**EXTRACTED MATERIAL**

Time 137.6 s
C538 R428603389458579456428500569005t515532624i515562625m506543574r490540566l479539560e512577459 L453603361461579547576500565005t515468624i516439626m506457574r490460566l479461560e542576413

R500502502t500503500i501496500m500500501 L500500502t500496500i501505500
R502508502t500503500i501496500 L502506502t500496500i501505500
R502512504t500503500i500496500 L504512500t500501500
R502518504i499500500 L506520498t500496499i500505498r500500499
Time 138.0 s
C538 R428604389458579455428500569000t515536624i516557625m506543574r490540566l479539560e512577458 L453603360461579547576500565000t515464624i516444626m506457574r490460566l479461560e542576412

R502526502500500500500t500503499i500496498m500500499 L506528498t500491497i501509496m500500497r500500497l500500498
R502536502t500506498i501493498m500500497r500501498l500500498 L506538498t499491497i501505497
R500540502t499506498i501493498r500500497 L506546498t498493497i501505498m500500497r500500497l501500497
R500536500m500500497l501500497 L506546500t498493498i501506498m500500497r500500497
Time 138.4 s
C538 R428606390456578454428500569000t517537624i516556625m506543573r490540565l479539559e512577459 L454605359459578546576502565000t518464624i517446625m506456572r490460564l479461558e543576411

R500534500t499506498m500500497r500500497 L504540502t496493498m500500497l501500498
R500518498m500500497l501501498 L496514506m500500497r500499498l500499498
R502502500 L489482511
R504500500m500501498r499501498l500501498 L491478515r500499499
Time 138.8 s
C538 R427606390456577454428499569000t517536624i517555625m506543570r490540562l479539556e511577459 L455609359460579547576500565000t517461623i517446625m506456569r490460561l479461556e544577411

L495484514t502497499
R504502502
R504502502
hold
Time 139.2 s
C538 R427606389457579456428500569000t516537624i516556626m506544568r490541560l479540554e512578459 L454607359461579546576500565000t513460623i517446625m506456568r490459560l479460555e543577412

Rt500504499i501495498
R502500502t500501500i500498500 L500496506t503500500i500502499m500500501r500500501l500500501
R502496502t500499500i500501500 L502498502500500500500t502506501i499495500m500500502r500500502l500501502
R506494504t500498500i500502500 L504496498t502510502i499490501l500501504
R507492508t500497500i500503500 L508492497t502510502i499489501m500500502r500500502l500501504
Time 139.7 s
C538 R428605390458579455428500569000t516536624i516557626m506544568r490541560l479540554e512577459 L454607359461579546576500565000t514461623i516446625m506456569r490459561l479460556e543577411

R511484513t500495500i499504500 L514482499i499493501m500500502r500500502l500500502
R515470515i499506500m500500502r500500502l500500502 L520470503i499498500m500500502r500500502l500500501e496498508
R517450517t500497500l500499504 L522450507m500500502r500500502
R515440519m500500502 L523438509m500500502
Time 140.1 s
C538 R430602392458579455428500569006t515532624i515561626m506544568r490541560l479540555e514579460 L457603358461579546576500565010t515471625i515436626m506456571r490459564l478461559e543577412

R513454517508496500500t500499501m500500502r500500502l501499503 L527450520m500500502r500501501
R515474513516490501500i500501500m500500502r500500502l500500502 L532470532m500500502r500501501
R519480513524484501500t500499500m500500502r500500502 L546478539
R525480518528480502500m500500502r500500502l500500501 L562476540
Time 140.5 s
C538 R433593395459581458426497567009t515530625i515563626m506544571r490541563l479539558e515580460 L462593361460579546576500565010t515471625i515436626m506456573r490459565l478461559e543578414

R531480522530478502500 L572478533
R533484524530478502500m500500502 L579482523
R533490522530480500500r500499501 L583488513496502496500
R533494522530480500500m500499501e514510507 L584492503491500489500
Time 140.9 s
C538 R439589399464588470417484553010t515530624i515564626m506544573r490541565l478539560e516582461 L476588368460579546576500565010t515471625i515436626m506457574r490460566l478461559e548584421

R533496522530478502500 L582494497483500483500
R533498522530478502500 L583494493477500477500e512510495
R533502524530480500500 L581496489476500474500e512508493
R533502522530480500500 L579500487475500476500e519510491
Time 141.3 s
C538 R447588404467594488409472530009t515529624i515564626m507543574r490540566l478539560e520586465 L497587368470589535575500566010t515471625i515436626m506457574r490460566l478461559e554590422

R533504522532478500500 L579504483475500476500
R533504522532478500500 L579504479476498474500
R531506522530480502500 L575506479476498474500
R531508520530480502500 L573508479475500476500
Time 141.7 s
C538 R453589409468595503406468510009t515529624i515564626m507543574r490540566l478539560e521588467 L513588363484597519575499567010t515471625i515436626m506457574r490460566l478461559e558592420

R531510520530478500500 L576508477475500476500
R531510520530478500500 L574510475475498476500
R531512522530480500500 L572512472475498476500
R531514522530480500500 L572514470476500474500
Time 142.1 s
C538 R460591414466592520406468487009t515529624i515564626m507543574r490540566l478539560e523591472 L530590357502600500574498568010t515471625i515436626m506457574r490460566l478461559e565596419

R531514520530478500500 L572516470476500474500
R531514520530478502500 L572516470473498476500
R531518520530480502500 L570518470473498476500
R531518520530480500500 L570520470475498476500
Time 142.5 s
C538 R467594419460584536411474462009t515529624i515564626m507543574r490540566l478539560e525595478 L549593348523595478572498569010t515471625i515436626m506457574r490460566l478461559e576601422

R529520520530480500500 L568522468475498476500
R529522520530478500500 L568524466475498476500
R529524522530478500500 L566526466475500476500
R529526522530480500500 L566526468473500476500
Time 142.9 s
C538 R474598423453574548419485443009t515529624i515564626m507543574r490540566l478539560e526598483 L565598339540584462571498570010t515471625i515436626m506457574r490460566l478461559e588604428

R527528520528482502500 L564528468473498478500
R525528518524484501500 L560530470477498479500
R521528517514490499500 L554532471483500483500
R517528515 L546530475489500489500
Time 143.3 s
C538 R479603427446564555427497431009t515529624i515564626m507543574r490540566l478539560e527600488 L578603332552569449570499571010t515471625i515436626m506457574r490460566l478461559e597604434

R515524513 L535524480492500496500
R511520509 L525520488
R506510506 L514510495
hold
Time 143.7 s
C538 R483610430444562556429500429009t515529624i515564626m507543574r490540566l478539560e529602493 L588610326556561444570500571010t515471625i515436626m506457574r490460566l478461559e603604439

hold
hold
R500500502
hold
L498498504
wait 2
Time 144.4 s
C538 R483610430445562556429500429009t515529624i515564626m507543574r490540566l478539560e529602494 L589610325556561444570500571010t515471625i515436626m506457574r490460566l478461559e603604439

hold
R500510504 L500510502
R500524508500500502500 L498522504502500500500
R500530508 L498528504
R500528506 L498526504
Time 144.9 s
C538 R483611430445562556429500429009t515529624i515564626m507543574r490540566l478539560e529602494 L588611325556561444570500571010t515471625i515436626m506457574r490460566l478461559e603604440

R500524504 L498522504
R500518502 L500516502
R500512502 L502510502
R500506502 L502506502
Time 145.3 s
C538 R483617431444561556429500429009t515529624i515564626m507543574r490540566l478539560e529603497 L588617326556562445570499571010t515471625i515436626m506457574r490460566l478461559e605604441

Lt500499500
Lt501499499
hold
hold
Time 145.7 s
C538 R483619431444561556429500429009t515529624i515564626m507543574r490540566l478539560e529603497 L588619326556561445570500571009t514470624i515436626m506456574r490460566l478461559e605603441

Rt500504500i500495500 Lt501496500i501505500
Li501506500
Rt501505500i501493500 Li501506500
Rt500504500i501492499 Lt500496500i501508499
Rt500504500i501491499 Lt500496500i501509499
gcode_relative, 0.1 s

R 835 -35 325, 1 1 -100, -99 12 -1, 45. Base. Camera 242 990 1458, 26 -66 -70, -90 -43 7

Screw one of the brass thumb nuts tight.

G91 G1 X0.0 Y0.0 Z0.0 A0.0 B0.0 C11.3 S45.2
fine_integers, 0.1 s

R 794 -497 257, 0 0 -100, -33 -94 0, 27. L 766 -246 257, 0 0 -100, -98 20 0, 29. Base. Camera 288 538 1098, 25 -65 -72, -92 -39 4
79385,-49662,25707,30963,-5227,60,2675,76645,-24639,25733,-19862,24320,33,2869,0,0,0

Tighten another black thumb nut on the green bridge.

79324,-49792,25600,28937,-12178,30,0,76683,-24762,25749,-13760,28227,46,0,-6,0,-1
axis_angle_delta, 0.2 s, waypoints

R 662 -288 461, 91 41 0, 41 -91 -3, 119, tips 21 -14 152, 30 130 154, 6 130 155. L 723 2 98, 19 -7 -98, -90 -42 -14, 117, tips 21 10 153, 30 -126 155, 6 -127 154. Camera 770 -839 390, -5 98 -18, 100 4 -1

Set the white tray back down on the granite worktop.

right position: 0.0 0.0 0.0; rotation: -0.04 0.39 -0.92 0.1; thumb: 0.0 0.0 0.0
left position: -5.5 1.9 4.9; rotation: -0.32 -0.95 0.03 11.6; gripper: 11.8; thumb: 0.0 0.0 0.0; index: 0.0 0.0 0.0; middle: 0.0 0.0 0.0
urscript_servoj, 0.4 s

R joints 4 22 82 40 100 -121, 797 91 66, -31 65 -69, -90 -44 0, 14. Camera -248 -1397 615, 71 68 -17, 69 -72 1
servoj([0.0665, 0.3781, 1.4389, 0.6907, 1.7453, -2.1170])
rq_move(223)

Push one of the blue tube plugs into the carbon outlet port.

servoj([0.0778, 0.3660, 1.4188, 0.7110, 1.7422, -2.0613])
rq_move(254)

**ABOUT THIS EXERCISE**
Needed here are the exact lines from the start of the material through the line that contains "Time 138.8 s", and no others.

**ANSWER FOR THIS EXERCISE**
Time 137.6 s
C538 R428603389458579456428500569005t515532624i515562625m506543574r490540566l479539560e512577459 L453603361461579547576500565005t515468624i516439626m506457574r490460566l479461560e542576413

R500502502t500503500i501496500m500500501 L500500502t500496500i501505500
R502508502t500503500i501496500 L502506502t500496500i501505500
R502512504t500503500i500496500 L504512500t500501500
R502518504i499500500 L506520498t500496499i500505498r500500499
Time 138.0 s
C538 R428604389458579455428500569000t515536624i516557625m506543574r490540566l479539560e512577458 L453603360461579547576500565000t515464624i516444626m506457574r490460566l479461560e542576412

R502526502500500500500t500503499i500496498m500500499 L506528498t500491497i501509496m500500497r500500497l500500498
R502536502t500506498i501493498m500500497r500501498l500500498 L506538498t499491497i501505497
R500540502t499506498i501493498r500500497 L506546498t498493497i501505498m500500497r500500497l501500497
R500536500m500500497l501500497 L506546500t498493498i501506498m500500497r500500497
Time 138.4 s
C538 R428606390456578454428500569000t517537624i516556625m506543573r490540565l479539559e512577459 L454605359459578546576502565000t518464624i517446625m506456572r490460564l479461558e543576411

R500534500t499506498m500500497r500500497 L504540502t496493498m500500497l501500498
R500518498m500500497l501501498 L496514506m500500497r500499498l500499498
R502502500 L489482511
R504500500m500501498r499501498l500501498 L491478515r500499499
Time 138.8 s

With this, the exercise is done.